Mehrere Tausend Menschen haben am vergangenen Wochenende unter anderem in Berlin und Köln gegen den Staatsbesuch des türkischen Präsident Recep Tayyip Erdogan demonstriert. Aufgerufen zu den Protesten hatten kurdische Organisationen, sowie türkische und deutsche Linke. Die Proteste fielen jedoch kleiner als ursprünglich erwartet aus. Grund wird bei vielen die Angst vor Überwachung, heimlich gemachten Aufnahmen ihrer Teilnahme und „agents provocteurs“ des türkischen Geheimdienstes gewesen sein.

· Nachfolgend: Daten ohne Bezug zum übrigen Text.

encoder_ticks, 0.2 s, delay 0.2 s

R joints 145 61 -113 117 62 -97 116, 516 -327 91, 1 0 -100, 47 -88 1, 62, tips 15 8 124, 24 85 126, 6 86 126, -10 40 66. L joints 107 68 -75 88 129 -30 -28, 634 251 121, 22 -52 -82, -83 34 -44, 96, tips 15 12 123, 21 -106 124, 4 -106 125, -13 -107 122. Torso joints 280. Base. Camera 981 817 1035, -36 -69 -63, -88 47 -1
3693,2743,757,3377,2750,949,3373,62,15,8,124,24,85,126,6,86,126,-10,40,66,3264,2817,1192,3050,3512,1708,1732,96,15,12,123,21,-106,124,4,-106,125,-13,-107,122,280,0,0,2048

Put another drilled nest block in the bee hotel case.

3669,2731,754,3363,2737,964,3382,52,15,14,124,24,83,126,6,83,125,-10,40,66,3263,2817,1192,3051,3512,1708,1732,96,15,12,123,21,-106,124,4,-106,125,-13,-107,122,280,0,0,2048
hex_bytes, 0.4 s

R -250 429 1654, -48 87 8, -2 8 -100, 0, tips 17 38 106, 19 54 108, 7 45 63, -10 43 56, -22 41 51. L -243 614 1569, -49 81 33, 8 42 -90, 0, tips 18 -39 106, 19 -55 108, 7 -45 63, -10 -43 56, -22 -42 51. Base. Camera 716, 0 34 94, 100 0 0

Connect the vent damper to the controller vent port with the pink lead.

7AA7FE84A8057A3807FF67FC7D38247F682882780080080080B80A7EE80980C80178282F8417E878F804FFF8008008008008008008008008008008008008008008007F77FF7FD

Das Kölner Anti-Erdogan-Bündnis erklärte in seiner Stellungnahme zu den Forderungen ihrer Demonstration, dass „statt Erdogan zu hofieren, die deutsche Regierung den Aktivitäten des türkischen Geheimdienstes hier in Deutschland Einhalt gebieten, sowie die Repression, Verfolgung und Kriminalisierung türkischer und kurdischer oppositioneller Organisationen und Einrichtungen durch die deutschen Behörden unverzüglich beenden“ solle. Angaben verschiedener kurdischer Internetseiten zufolge, hat sich ein aus Ingolstadt stammender junger Mann selbst verbrannt, um gegen den Staatsempfang Erdogans und die 20-jährige Inhaftierung Abdullah Öcalans zu protestieren. Reaktionen auf die Selbstverbrennung von offizieller Seite blieben unterdessen vollständig aus.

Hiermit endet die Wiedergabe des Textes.